Heroin Addiction At Epidemic Levels

Heroin Addiction At Epidemic Levels

Heroin addiction is running rampant across the U.S. at an epidemic rate. With deaths related to heroin quadrupling in just over ten years. According to the CDC heroin deaths have grown by 286% between 2002 and 2013. The rising problem seems to be connected to prescription painkiller addiction, as the CDC results show that those who are addicted to opioid painkillers are forty-times more likely to find themselves dealing with a heroin addiction.

Alcohol addicts are also more likely than those who do not to turn to heroin, at a twice as likely rate compared to their sober counterparts.

Regardless of the attempts to stop the drug use in the U.S. the numbers are soaring, across all different types of people. Those groups with normally low rates of heroin use are seeing increasing use.

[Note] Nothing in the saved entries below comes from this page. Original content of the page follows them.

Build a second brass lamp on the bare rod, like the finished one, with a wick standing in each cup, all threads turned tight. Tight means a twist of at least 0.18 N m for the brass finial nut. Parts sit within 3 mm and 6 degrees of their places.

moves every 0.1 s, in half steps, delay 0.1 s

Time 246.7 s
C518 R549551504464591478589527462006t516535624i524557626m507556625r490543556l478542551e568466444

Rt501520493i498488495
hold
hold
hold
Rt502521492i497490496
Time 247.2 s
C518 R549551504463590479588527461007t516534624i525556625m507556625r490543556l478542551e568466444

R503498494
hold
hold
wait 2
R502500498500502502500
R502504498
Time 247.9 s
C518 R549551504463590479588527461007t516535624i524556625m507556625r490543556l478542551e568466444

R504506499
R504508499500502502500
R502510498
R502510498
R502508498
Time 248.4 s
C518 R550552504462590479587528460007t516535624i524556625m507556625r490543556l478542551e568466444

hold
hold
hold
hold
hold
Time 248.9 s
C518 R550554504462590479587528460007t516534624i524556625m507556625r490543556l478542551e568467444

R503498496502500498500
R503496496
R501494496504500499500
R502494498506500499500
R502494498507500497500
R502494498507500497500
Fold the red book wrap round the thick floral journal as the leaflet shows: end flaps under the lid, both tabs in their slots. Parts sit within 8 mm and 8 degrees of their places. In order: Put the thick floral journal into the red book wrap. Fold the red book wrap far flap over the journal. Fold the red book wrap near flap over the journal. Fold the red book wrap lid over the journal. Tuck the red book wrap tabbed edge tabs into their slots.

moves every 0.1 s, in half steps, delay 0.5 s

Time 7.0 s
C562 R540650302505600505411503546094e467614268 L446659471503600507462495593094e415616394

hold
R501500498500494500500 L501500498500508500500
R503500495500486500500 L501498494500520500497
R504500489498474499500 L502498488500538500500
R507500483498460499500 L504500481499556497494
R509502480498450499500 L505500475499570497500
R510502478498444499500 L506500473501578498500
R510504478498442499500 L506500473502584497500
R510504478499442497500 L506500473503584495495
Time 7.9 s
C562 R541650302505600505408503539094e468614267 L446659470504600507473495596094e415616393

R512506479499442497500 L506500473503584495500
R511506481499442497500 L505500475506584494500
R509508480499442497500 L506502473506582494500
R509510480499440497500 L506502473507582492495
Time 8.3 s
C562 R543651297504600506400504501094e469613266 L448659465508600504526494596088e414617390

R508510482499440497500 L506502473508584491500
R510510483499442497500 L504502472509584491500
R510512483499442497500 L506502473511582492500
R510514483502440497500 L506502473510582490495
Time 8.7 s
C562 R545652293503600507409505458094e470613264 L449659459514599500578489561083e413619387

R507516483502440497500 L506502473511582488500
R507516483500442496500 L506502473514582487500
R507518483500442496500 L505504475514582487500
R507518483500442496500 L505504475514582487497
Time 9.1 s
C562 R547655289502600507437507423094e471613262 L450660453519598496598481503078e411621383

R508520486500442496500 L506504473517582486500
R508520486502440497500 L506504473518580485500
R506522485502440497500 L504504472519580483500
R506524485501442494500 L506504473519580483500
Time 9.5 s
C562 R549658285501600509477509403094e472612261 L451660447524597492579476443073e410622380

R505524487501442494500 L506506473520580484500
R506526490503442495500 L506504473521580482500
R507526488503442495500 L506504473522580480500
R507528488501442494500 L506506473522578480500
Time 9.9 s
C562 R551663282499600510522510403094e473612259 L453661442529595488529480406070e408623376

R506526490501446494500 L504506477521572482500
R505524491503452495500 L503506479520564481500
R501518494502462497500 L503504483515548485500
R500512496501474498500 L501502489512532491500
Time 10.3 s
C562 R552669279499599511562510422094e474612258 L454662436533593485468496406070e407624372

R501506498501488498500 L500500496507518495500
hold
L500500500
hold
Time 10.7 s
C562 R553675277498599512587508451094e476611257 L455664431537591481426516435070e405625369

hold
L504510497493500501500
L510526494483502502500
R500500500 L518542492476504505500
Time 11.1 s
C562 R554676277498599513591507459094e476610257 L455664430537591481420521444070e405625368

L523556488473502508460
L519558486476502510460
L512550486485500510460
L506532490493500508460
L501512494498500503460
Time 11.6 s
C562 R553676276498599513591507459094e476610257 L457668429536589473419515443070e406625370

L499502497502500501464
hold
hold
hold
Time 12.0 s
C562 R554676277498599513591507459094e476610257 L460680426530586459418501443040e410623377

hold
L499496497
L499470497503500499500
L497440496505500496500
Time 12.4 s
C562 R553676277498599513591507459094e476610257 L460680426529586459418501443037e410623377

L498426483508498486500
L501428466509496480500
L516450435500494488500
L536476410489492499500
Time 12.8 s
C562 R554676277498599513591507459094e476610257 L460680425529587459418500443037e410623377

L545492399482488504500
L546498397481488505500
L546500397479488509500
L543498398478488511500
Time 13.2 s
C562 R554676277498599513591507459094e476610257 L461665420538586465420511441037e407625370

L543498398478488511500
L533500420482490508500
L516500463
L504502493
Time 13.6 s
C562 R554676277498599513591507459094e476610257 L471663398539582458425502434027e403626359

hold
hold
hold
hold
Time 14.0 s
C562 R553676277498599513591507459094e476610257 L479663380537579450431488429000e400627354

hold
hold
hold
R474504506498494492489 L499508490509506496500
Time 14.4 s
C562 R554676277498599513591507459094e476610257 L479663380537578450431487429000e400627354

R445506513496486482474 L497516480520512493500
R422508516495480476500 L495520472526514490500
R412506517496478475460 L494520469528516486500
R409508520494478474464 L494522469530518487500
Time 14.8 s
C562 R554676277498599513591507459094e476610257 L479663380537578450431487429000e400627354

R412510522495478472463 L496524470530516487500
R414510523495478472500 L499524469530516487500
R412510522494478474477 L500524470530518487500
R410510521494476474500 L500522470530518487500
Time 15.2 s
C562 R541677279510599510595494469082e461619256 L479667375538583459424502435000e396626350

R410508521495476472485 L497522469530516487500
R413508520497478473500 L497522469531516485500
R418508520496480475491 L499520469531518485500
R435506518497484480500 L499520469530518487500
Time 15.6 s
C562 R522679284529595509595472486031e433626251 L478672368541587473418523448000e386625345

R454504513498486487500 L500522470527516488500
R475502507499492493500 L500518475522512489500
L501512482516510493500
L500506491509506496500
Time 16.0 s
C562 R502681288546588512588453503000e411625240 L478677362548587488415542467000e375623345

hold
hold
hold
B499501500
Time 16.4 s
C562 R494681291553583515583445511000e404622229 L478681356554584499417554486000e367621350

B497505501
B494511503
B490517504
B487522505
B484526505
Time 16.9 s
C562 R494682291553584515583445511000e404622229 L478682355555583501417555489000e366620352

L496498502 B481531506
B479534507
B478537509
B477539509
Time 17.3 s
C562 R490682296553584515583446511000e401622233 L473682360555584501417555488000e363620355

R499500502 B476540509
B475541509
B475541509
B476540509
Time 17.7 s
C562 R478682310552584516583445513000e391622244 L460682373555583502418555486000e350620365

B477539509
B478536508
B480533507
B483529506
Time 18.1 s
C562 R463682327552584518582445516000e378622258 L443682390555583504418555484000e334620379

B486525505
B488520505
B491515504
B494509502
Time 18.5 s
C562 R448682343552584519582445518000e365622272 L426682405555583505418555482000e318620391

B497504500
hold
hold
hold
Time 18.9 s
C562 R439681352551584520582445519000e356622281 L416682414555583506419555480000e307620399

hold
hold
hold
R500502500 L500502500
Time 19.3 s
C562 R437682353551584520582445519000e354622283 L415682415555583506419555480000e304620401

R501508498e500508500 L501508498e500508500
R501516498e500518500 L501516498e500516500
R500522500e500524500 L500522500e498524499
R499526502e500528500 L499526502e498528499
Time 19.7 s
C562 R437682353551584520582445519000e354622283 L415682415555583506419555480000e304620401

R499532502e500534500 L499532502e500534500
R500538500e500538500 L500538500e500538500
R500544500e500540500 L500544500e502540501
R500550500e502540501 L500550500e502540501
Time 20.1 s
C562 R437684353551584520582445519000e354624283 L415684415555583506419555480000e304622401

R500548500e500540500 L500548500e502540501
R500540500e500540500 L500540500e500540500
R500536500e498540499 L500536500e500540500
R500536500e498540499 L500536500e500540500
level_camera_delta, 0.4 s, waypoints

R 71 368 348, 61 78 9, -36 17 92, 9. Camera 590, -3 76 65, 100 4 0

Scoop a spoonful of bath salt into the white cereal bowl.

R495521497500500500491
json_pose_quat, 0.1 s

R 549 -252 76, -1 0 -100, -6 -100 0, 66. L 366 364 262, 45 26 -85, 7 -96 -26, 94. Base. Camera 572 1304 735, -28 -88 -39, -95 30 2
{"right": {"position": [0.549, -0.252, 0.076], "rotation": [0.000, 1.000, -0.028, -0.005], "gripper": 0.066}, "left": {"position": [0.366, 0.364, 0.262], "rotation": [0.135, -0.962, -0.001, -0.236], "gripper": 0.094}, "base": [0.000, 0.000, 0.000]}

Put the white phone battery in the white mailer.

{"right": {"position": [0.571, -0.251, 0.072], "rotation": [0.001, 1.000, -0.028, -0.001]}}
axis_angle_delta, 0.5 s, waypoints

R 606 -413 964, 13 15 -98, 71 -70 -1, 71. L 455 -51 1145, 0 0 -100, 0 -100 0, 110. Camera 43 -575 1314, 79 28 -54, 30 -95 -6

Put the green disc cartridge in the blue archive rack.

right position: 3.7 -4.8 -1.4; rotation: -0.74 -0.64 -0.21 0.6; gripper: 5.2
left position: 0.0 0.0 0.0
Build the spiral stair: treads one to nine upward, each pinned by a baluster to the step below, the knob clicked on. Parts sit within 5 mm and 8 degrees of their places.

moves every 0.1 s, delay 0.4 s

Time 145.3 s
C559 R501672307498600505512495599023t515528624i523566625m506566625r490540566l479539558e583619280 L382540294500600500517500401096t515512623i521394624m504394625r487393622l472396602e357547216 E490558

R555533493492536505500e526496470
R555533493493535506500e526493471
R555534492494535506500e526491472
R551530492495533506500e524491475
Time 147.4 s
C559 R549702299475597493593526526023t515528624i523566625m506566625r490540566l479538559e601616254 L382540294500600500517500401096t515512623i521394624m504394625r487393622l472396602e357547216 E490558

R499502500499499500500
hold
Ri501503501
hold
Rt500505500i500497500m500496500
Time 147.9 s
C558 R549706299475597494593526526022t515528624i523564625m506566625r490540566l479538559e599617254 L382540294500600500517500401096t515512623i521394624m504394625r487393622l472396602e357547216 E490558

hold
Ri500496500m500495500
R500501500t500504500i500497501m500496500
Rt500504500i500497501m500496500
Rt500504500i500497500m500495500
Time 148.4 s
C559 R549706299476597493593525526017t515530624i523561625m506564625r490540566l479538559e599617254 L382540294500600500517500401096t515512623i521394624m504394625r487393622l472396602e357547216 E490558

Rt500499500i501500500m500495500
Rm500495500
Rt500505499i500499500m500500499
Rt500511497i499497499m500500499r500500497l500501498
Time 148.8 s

The addiction to opioid painkillers makes for an easy transition and for many is about affordability, where heroin is significantly less expensive than buying painkillers on the street. With the largest percentage of the users being those under the poverty line it is easy to see how the cost can play into an increased usage.

The Baltimore Health Department stated that there as a large increase in deaths related to heroin reaching 178% with 39 deaths. In Baltimore one of the leading causes of increased deaths is due to the fact that heroin is being laced with fentanyl, an opioid ithat is much stronger than morphine.

Along with asking that addicts get treatment the health department is encouraging users to be safer while using. For example reminding people that if they are using they should not use alone, and encouraging users to carry Naloxoen, the antidote to be used in case of an overdose.  Baltimore residents can attend overdose training, that will include being given a kit with Naloxone.

Heroin has moved out of the urban sprawl and into the suburban and less populate suburbs. The answer to dealing with this epidemic level problem lies in offering more treatment. Women, and young families are particularly lacking when it comes to treatments that are suited to their needs. Women have special needs when it comes to drug addiction and this needs to be considered when plans are made to improve treatment options.

Another stopping point for many is the stigma associated with drug addiction, rather than seeking help people tend to hide their dependency. Many opioid-addicts need a medical support while trying to quit, like a methadone program to free themselves from the drug. Women especially do better in a medically assisted program.